Hostile Congress could hold up trade deal if Brexit jeopardises N Ireland peace agreement

 

Any future US-UK trade deal would almost certainly be blocked by the US Congress if Brexit affects the Irish border and jeopardises peace in Northern Ireland, congressional leaders and diplomats have warned.

Boris Johnson has presented a trade deal with the US as a way of offsetting the economic costs of leaving the EU, and Donald Trump promised the two countries could strike “a very substantial trade agreement” that would increase trade “four or five times”.

Trump, however, would not be able to push an agreement through a hostile Congress, where there would be strong bipartisan opposition to any UK trade deal in the event of a threat to the 1998 Good Friday agreement, and to the open border between Northern Ireland and the Republic.

 

Johnson’s rise to power, and his demand for the EU to drop the backstop, which is intended to safeguard the open border after Brexit, has galvanised determination in Congress to make a stand in defence of the landmark accord, to which the US is guarantor.

“The American dimension to the Good Friday agreement is indispensable,” said Richard Neal, who is co-chair of the 54-strong Friends of Ireland caucus in Congress, and also chairs the powerful House ways and means committee, with the power to hold up a trade deal indefinitely.

“We oversee all trade agreements as part of our tax jurisdiction,” Neal, a Democratic congressman from Massachusetts, said in a phone interview. He pointed out that such a complex trade deal could take four or five years, even without the Northern Ireland issue.

“I would have little enthusiasm for entertaining a bilateral trade agreement with the UK, if they were to jeopardise the agreement.”

 

Pete King, the Republican co-chair of the Friends of Ireland group, said the threat to abandon the backstop and endanger the open border was a “needless provocation”, adding that his party would have no compunction about defying Trump over the issue.

“I would think anyone who has a strong belief in Northern Ireland and the Good Friday agreement the open border would certainly be willing to go against the president,” King said.

In the event of a hard Brexit, in the absence of guarantees for the Northern Ireland agreement, the strength of sentiment among Irish Americans – a tenth of the population, many of them in swing states – could make it an issue in next year’s presidential and congressional elections.

Johnson has refused to meet EU leaders until the backstop is scrapped.
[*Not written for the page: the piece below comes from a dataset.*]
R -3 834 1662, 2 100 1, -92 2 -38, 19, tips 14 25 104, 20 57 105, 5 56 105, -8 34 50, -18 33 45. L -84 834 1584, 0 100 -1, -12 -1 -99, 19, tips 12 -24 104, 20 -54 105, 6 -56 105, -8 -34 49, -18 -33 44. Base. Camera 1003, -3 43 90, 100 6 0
On Tuesday, Ireland’s taoiseach, Leo Varadkar, told Johnson the backstop could not be removed from the UK withdrawal agreement.
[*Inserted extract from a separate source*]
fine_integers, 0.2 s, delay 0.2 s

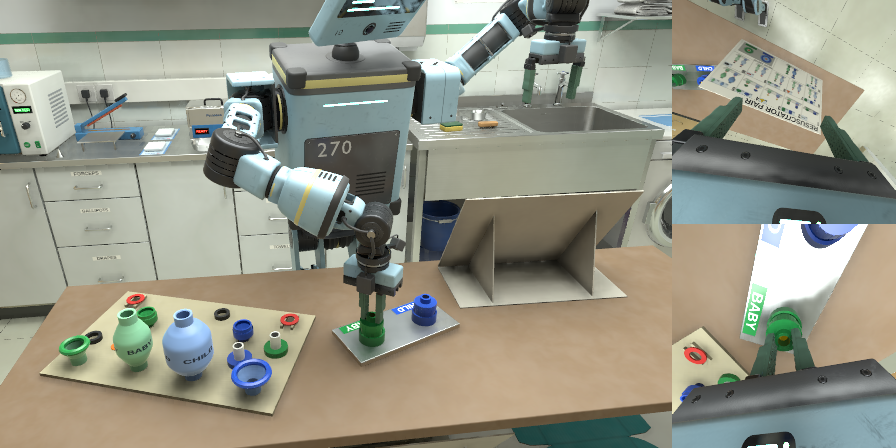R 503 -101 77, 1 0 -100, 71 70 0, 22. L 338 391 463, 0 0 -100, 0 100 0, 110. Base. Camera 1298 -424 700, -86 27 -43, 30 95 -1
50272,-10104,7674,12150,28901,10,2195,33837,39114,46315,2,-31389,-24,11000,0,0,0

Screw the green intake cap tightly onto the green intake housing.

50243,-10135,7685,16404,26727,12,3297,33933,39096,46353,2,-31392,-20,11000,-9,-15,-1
After a contentious phone call between the two leaders, a spokesman for Varadkar said that alternatives to the backstop, as a means of guaranteeing the Northern Irish peace agreement “have yet to be identified and demonstrated”.
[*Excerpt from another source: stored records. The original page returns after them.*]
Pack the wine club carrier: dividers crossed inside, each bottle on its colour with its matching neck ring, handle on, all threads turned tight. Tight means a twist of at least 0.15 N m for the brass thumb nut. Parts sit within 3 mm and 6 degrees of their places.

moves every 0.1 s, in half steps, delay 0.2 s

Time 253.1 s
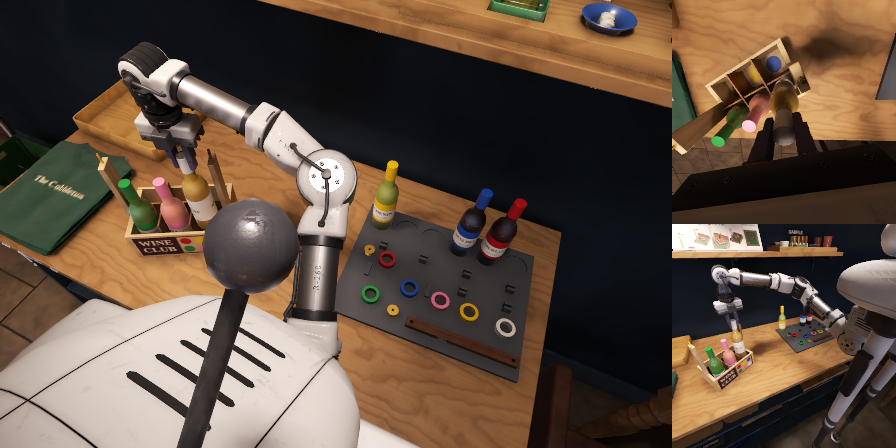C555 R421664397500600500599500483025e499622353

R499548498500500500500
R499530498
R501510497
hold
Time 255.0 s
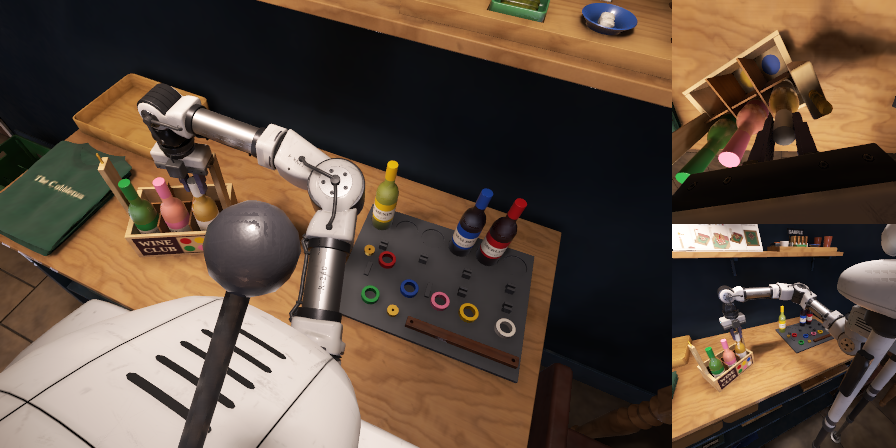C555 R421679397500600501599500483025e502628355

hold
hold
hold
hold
For the past eight months, Congress has held up ratification of a new trade agreement with Mexico and Canada, the USMCA, which Trump has presented as an extraordinary achievement (though it differs little from its predecessor, Nafta). Representative King said a UK trade deal would face even greater obstacles.

“First of all trade deals are always difficult,” the New York Republican said in a telephone interview. “There’s any number of other labour and environmental issues that get brought up. But to have a solid block on one particular issue would make it very, very difficult to get it through Congress, unless the border issue is resolved.”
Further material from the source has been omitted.